When you've already heard the deafening Best Picture buzz from New York and Los Angeles, a film is markedly less powerful if you live in one of those middling middle states. But in a year that saw too few movies make much of an impact, let alone a lasting one, "Brokeback Mountain" should linger with you long after you've seen it.
Director Ang Lee quietly tells a love story with the characters secluded on a mountain and then trapped in a family life. Hardly just a "gay cowboy movie," the film is a love story for the ages, and while it may be secondary, hopefully it will open up some people's minds.
Not exactly set in the Old West, the film opens in '60s Wyoming, where Ennis (Heath Ledger) and Jack (Jake Gyllenhaal) are applying for a job tending sheep for the summer up on Brokeback Mountain. The two are secluded on the mountain and become friends thanks to alcohol and boredom. Ennis is quite repressed, but Jack is as open as you would expect a part-time rodeo rider to be. With the weather cold and hailing, the two share a sleeping bag one night, again with whiskey helping to lower their inhibitions. Jack is more experienced, while Ennis is reluctant, even after they have sex, letting his friend know that he isn't gay.
Later in the summer, neither of them are hiding anything as they fall in love on the picturesque mountain. They part ways after the summer because they feel they have to, but how much it pains them is apparent.
Jack and Ennis soon find women and start families and don't reunite for four years. They then begin to go on extended fishing trips together, escaping their lives of normalcy and giving in to their deep passions for each other.
Of course, as their marriages - Jack to Lureen (Anne Hathaway) and Ennis to Alma (Michelle Williams) - fall apart, it seems like there's a clear way for both to be happy, but Ennis won't take the risk.
The film works well because it seems to embody Ennis' reserved nature. Cinematographer Rodrigo Prieto ("21 Grams") never makes the visuals overly romantic, and Larry McMurtry and Diana Ossana's adaptation of the short story by Annie Proulx never gets too heavy-handed. While you expect a major Hollywood film like this to use long, obnoxious monologues revealing the character's innermost desires, the speeches never come. More is said with silence anyway.
The acting is top-notch. The film takes place over a couple of decades, making it quite the challenge for both the players and the makeup department, but the ensemble cast keeps it together.
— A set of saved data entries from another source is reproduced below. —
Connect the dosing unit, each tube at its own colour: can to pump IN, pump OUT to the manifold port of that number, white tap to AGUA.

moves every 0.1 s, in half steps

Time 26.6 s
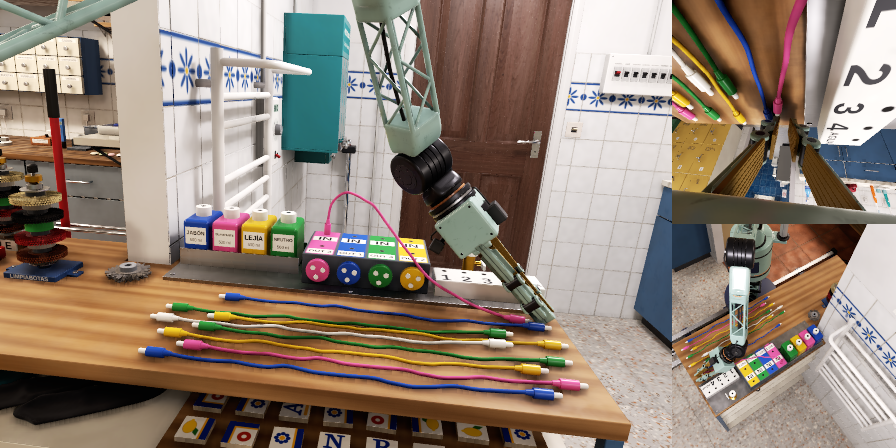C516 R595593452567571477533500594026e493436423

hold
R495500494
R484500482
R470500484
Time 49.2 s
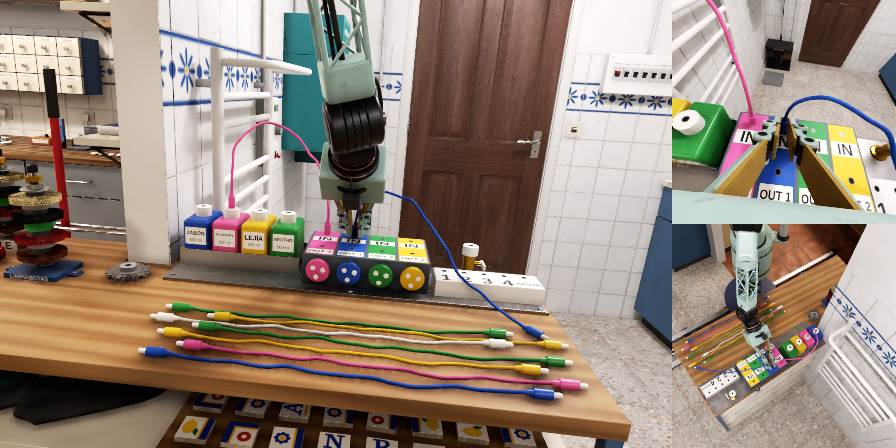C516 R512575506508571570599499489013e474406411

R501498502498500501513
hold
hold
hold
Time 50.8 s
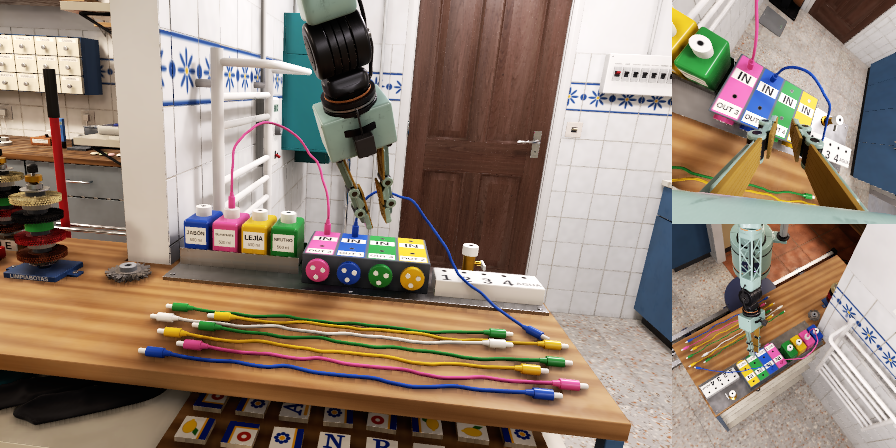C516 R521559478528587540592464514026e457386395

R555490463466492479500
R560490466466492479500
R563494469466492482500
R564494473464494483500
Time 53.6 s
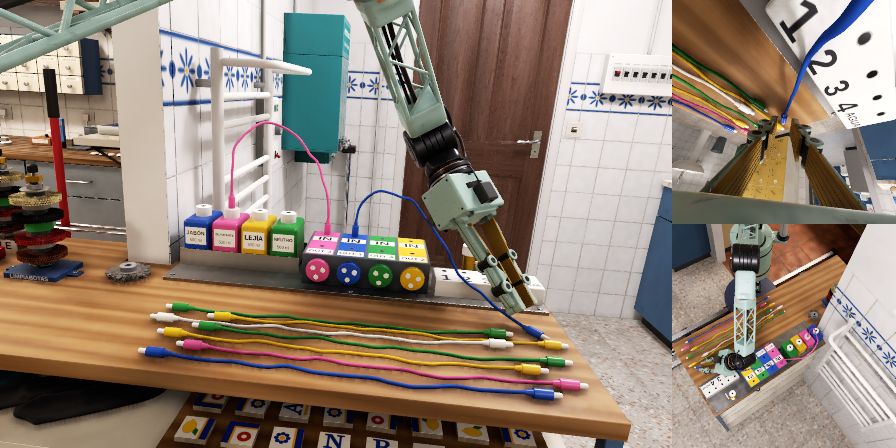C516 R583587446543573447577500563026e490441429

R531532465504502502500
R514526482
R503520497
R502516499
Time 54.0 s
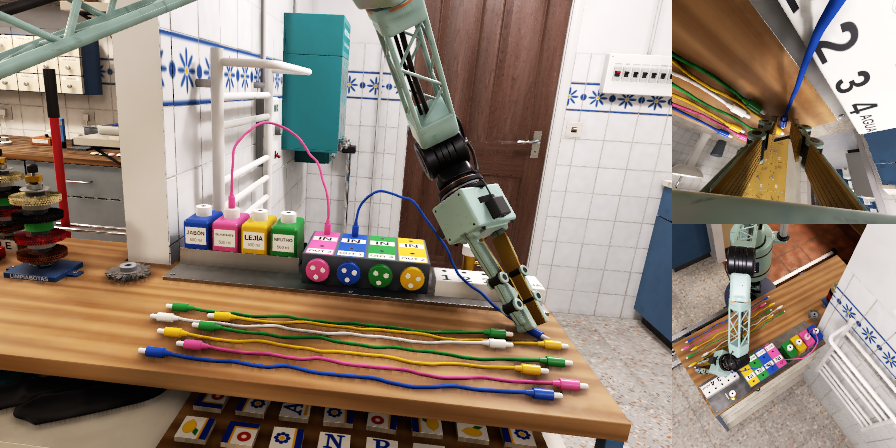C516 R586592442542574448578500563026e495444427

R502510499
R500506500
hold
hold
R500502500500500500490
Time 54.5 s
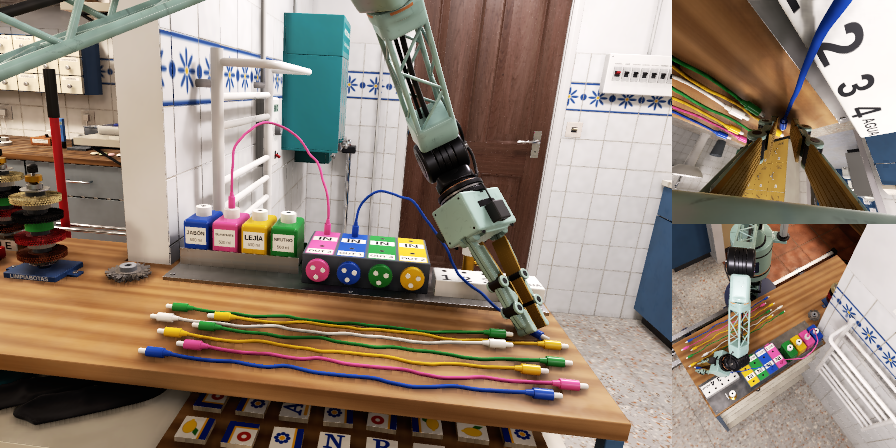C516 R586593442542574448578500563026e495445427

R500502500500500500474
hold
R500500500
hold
Hathaway and Williams give their best performances, and Gyllenhaal perfectly embodies Jack's desperation. Ledger, however, is the star here. His soft-spoken, mumbled accent (like he's always got some Skoal in his mouth) gives Ennis frailty in what seems to be a powerful man on the surface. The way he deals with pain is truly haunting and is part of the reason the movie sticks with you so long after a viewing.
While this isn't my vote for Best Picture, perhaps it will be when March rolls around.